周崇笑道:“就是因为他不会,才要叫他从现在开端学起啊,不然嫂子多不幸。”又回身逗着袁长卿道:“来,快哄我两句。”
不过,那边也不满是些奇形怪状的老头儿,林如亭林如轩兄弟、以及袁长卿周崇这对师兄弟,正乖乖地立在一旁服侍着笔墨。被这些老头儿、以及半老的老头儿、和将来总会老的老头们那么一衬,这四个少年,的确就像那被人经心擦拭过的银器普通,顿时闪烁得叫人有点睁不开眼了。
“慎言。”袁长卿立马打断他。
袁长卿一阵沉默。
宿世时袁长卿就偏疼深色,本日他穿戴一身玄玄色的长袍,这略嫌老气的黑袍,衬着那张虽俊美却不苟谈笑的脸,使他周身披发着一种生冷勿近的疏离之感。

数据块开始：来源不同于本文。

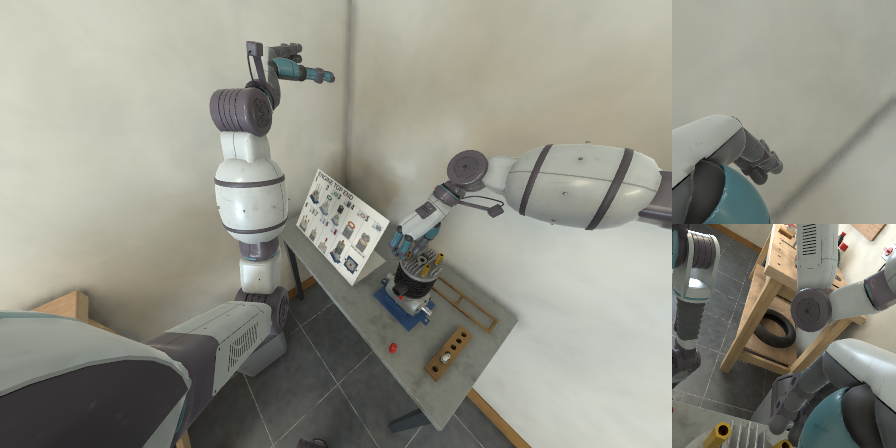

而与他劈面而立的五皇子周崇,则是一身骚包的大红绣五彩福纹的锦衣华服。若说林如轩似火,他则似风,那不羁的眉眼透着种无所顾忌的张扬。
“就凭你是你。”袁长卿一脸安静地诉说着究竟,“梅山书院不是杏林书院,可经不起那种风波。”